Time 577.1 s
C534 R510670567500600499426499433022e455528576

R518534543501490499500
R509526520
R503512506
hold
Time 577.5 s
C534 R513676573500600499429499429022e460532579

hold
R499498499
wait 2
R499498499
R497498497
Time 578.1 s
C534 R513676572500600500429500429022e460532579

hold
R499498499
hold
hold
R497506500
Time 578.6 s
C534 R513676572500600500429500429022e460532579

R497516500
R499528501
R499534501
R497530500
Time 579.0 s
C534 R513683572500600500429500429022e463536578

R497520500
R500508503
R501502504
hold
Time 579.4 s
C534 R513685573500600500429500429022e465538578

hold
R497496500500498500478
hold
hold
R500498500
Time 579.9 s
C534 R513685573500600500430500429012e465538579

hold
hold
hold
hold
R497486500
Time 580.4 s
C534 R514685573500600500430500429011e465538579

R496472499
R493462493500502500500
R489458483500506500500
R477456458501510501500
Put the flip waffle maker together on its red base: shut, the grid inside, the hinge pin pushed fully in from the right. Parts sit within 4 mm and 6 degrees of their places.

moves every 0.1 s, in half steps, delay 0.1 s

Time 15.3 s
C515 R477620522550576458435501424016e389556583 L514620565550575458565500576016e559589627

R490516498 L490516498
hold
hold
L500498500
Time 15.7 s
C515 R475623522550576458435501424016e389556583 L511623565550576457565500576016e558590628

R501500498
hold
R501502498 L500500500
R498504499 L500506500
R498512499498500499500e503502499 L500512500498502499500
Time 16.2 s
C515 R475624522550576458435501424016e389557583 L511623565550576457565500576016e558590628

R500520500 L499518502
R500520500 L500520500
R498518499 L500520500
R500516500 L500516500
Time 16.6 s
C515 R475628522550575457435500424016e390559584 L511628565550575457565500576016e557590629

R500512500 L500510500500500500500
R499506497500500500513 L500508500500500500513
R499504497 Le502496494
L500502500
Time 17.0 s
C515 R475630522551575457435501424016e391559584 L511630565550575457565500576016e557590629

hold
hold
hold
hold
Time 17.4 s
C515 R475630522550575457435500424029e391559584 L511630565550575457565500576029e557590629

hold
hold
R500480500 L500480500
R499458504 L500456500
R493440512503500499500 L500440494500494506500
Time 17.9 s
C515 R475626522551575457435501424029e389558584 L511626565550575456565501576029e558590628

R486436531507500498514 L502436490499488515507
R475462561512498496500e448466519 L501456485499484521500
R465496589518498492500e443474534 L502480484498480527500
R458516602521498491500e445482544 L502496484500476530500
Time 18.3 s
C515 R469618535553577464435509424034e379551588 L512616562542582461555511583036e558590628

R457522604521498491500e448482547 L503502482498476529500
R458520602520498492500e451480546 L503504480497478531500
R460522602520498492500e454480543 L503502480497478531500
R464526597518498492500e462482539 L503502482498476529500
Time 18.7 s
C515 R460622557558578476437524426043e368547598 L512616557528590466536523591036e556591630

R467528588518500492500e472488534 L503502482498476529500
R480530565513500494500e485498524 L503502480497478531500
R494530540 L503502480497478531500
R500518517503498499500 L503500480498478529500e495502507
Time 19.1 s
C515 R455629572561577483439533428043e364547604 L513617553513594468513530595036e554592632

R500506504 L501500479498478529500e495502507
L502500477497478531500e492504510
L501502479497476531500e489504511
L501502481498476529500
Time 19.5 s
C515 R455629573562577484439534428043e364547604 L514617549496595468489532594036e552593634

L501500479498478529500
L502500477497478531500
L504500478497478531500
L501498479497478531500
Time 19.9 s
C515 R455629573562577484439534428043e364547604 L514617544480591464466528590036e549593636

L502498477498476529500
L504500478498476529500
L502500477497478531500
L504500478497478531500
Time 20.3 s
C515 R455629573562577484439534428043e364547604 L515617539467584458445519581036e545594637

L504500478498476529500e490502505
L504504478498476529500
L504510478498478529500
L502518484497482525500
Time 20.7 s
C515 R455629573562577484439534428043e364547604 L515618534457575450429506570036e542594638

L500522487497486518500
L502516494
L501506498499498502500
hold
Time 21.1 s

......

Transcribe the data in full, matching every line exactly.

Time 577.1 s
C534 R510670567500600499426499433022e455528576

R518534543501490499500
R509526520
R503512506
hold
Time 577.5 s
C534 R513676573500600499429499429022e460532579

hold
R499498499
wait 2
R499498499
R497498497
Time 578.1 s
C534 R513676572500600500429500429022e460532579

hold
R499498499
hold
hold
R497506500
Time 578.6 s
C534 R513676572500600500429500429022e460532579

R497516500
R499528501
R499534501
R497530500
Time 579.0 s
C534 R513683572500600500429500429022e463536578

R497520500
R500508503
R501502504
hold
Time 579.4 s
C534 R513685573500600500429500429022e465538578

hold
R497496500500498500478
hold
hold
R500498500
Time 579.9 s
C534 R513685573500600500430500429012e465538579

hold
hold
hold
hold
R497486500
Time 580.4 s
C534 R514685573500600500430500429011e465538579

R496472499
R493462493500502500500
R489458483500506500500
R477456458501510501500
Put the flip waffle maker together on its red base: shut, the grid inside, the hinge pin pushed fully in from the right. Parts sit within 4 mm and 6 degrees of their places.

moves every 0.1 s, in half steps, delay 0.1 s

Time 15.3 s
C515 R477620522550576458435501424016e389556583 L514620565550575458565500576016e559589627

R490516498 L490516498
hold
hold
L500498500
Time 15.7 s
C515 R475623522550576458435501424016e389556583 L511623565550576457565500576016e558590628

R501500498
hold
R501502498 L500500500
R498504499 L500506500
R498512499498500499500e503502499 L500512500498502499500
Time 16.2 s
C515 R475624522550576458435501424016e389557583 L511623565550576457565500576016e558590628

R500520500 L499518502
R500520500 L500520500
R498518499 L500520500
R500516500 L500516500
Time 16.6 s
C515 R475628522550575457435500424016e390559584 L511628565550575457565500576016e557590629

R500512500 L500510500500500500500
R499506497500500500513 L500508500500500500513
R499504497 Le502496494
L500502500
Time 17.0 s
C515 R475630522551575457435501424016e391559584 L511630565550575457565500576016e557590629

hold
hold
hold
hold
Time 17.4 s
C515 R475630522550575457435500424029e391559584 L511630565550575457565500576029e557590629

hold
hold
R500480500 L500480500
R499458504 L500456500
R493440512503500499500 L500440494500494506500
Time 17.9 s
C515 R475626522551575457435501424029e389558584 L511626565550575456565501576029e558590628

R486436531507500498514 L502436490499488515507
R475462561512498496500e448466519 L501456485499484521500
R465496589518498492500e443474534 L502480484498480527500
R458516602521498491500e445482544 L502496484500476530500
Time 18.3 s
C515 R469618535553577464435509424034e379551588 L512616562542582461555511583036e558590628

R457522604521498491500e448482547 L503502482498476529500
R458520602520498492500e451480546 L503504480497478531500
R460522602520498492500e454480543 L503502480497478531500
R464526597518498492500e462482539 L503502482498476529500
Time 18.7 s
C515 R460622557558578476437524426043e368547598 L512616557528590466536523591036e556591630

R467528588518500492500e472488534 L503502482498476529500
R480530565513500494500e485498524 L503502480497478531500
R494530540 L503502480497478531500
R500518517503498499500 L503500480498478529500e495502507
Time 19.1 s
C515 R455629572561577483439533428043e364547604 L513617553513594468513530595036e554592632

R500506504 L501500479498478529500e495502507
L502500477497478531500e492504510
L501502479497476531500e489504511
L501502481498476529500
Time 19.5 s
C515 R455629573562577484439534428043e364547604 L514617549496595468489532594036e552593634

L501500479498478529500
L502500477497478531500
L504500478497478531500
L501498479497478531500
Time 19.9 s
C515 R455629573562577484439534428043e364547604 L514617544480591464466528590036e549593636

L502498477498476529500
L504500478498476529500
L502500477497478531500
L504500478497478531500
Time 20.3 s
C515 R455629573562577484439534428043e364547604 L515617539467584458445519581036e545594637

L504500478498476529500e490502505
L504504478498476529500
L504510478498478529500
L502518484497482525500
Time 20.7 s
C515 R455629573562577484439534428043e364547604 L515618534457575450429506570036e542594638

L500522487497486518500
L502516494
L501506498499498502500
hold
Time 21.1 s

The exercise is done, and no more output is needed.